Frequently Asked Questions

Q: What is a normal creatinine clearance level?

A: A normal creatinine clearance is at or above 90 mL/min in healthy young adults. Values between 60 and 89 mL/min are usually described as mildly reduced and are common in adults over 40, since CrCl falls about 0.4 to 1.2 mL/min per year after that age.

Q: How is creatinine clearance calculated?

A: The Cockcroft-Gault equation multiplies 140 minus age by body weight and a sex factor of 1 for males or 0.85 for females, then divides by 72 times the serum creatinine in mg/dL. The result is in mL/min.

Q: What is the Cockcroft-Gault formula?

A: Cockcroft-Gault is a 1976 prediction equation for creatinine clearance. It uses four routine variables and is the default kidney function estimate when a drug label asks for a Cockcroft-Gault value rather than an indexed eGFR.

Q: What is the difference between CrCl and GFR?

A: CrCl is an estimate of the actual plasma cleared of creatinine per minute, reported unindexed in mL/min. GFR is the true filtration rate normalized to a body surface area of 1.73 m². The two numbers usually agree within 10 to 20 percent in normal-weight adults.

Q: When should adjusted body weight be used in CrCl?

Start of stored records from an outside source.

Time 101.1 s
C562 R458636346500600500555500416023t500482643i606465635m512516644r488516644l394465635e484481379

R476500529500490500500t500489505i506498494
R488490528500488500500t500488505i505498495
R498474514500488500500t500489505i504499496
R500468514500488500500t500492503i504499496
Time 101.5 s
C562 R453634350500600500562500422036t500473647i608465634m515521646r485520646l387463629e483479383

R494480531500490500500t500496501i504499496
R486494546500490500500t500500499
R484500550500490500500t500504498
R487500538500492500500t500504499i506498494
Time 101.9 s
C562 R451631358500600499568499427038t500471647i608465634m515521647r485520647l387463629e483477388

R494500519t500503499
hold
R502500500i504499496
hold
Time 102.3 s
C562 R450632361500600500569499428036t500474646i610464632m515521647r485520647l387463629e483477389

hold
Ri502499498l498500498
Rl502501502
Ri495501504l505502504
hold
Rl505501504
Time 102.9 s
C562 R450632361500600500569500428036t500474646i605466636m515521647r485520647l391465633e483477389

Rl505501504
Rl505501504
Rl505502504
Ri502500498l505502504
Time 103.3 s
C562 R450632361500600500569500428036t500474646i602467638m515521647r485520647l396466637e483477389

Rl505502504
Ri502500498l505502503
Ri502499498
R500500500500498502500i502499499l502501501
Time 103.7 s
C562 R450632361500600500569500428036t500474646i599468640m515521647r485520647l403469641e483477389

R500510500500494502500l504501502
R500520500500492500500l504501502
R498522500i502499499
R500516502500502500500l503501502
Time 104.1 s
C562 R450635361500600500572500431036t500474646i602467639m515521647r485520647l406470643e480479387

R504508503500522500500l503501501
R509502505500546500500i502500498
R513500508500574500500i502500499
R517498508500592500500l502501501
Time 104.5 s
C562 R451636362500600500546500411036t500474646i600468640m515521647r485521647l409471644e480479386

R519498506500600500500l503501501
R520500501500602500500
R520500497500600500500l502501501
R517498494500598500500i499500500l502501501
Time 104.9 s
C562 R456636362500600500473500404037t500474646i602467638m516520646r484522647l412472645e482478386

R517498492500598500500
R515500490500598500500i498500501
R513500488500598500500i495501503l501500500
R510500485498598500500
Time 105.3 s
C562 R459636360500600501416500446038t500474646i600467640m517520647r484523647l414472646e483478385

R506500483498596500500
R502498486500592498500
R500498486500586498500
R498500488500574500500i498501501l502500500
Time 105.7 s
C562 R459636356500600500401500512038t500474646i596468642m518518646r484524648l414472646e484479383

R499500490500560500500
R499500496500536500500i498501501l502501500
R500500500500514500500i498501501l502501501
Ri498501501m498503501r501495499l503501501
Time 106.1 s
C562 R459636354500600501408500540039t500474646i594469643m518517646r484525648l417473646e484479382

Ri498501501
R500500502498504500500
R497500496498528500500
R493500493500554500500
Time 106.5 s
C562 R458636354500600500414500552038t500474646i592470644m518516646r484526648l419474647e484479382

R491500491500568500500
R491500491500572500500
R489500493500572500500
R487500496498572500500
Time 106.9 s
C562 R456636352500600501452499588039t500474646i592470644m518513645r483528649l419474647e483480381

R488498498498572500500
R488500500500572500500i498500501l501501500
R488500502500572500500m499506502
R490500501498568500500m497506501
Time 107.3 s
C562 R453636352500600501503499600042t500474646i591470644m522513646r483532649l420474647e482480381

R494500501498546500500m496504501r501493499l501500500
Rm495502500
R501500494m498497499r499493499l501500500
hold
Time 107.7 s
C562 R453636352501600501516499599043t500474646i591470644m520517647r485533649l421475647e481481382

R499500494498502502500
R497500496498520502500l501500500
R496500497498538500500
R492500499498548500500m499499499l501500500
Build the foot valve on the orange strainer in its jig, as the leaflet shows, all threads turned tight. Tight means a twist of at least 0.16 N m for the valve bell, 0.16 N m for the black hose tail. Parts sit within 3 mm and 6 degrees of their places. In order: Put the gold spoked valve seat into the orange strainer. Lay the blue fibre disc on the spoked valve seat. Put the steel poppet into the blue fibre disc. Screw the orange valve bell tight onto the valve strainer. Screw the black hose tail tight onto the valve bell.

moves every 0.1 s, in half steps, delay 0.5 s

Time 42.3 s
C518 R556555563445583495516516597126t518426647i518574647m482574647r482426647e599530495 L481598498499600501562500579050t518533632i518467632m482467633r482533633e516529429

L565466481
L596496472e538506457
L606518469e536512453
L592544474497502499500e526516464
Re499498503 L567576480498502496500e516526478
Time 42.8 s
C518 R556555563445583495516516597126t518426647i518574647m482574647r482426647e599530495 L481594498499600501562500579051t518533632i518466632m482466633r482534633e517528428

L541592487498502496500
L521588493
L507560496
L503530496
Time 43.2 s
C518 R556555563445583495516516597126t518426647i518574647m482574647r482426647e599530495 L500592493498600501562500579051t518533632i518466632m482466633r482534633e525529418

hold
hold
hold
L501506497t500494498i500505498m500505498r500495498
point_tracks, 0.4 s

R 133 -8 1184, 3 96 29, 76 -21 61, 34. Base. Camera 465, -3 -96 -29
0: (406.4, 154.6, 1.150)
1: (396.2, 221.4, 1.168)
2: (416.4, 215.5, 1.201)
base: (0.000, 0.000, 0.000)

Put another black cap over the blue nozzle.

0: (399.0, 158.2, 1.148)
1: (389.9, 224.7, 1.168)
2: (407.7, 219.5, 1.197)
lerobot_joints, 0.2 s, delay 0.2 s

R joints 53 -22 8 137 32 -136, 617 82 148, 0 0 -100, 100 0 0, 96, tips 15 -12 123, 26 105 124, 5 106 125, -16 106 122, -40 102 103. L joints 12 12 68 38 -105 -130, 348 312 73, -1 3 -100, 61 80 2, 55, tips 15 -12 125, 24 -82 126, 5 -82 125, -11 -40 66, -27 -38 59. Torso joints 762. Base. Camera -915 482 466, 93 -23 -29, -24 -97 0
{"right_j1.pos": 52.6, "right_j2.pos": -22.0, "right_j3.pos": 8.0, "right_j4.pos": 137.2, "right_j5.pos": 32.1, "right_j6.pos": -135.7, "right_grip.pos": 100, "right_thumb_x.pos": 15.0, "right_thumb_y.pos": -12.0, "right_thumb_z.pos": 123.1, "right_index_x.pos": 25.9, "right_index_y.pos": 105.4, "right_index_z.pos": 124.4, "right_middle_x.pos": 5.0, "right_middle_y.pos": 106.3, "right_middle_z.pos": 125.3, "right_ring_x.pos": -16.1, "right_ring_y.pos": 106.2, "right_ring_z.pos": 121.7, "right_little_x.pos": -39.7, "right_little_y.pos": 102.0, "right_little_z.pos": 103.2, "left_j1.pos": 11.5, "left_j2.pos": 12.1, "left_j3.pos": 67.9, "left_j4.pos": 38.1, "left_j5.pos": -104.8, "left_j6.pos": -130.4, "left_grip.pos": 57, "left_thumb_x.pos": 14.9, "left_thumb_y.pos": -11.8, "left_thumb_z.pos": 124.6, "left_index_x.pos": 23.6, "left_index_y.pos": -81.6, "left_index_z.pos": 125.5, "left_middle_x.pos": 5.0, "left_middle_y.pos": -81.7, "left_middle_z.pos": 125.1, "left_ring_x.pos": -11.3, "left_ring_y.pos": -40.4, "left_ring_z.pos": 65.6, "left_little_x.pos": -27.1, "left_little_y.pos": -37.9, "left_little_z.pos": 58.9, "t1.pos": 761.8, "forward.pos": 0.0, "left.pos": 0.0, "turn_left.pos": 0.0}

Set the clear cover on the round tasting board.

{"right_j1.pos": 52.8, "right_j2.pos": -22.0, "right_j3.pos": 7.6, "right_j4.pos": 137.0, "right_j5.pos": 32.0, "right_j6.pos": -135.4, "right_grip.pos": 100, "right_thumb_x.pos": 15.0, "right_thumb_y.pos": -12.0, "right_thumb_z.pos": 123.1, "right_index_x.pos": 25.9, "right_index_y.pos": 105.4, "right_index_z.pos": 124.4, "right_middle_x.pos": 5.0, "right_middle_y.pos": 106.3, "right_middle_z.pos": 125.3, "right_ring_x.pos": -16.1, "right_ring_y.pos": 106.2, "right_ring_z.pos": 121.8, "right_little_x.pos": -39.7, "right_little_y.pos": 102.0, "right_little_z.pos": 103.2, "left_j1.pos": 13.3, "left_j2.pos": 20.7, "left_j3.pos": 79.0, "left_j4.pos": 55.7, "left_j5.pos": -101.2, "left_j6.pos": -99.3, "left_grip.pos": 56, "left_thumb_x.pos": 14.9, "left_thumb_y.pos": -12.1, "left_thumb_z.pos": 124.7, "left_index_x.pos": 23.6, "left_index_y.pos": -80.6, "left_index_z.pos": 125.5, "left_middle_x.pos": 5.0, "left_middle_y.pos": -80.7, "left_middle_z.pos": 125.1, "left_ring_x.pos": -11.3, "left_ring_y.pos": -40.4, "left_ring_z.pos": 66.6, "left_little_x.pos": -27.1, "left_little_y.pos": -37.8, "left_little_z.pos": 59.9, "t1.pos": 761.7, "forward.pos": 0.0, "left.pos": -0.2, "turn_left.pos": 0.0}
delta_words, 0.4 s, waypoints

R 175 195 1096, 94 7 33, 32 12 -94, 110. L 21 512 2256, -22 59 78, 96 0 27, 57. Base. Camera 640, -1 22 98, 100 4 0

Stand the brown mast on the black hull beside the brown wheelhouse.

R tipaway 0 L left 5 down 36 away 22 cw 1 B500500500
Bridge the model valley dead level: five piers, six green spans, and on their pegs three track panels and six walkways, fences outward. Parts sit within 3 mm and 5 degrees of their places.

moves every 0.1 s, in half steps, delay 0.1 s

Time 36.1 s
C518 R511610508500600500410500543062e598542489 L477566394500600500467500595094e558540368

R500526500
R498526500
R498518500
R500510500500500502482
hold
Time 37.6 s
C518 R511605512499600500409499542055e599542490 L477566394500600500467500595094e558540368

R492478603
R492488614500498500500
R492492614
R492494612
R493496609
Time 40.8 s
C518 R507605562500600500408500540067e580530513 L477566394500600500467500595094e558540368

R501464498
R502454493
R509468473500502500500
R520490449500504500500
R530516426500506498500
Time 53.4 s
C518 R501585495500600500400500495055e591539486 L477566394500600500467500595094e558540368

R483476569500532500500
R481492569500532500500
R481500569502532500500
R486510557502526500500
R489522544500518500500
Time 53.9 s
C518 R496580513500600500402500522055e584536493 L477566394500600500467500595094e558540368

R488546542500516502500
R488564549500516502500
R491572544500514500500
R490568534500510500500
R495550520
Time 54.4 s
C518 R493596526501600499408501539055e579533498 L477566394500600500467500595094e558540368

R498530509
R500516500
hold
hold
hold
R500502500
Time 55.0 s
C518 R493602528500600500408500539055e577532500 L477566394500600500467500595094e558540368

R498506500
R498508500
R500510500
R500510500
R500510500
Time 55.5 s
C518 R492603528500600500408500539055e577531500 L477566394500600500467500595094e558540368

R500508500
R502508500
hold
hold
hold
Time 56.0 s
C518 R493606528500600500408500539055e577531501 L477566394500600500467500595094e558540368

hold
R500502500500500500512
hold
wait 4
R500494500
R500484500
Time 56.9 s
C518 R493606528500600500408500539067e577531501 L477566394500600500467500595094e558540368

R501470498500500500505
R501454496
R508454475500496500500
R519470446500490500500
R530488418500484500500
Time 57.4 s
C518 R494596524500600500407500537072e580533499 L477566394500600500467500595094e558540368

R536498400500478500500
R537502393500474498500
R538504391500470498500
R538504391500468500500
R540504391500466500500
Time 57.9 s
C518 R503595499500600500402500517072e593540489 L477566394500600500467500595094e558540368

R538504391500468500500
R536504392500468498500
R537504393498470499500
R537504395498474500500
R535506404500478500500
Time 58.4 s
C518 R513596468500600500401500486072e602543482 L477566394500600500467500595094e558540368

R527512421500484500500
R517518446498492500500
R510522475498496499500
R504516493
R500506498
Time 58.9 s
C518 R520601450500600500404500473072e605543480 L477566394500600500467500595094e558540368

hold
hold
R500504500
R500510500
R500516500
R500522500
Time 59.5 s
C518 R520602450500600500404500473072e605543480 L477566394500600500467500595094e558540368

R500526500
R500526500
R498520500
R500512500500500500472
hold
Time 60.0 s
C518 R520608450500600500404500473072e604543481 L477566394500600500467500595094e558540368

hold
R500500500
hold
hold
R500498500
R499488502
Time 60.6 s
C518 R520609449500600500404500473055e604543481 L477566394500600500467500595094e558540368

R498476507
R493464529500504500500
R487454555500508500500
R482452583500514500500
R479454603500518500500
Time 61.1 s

A: Adjusted body weight (ABW = IBW plus 0.4 times the difference between total and ideal body weight) is used for adults with a BMI of 25 or higher. Actual body weight is used for underweight patients, and ideal body weight is used for normal-weight adults.

Q: What does a low creatinine clearance mean?

A: A low CrCl means the kidneys are clearing creatinine more slowly than expected, which usually indicates reduced kidney function. Causes include chronic kidney disease, dehydration, urinary obstruction, and drugs that affect kidney filtration.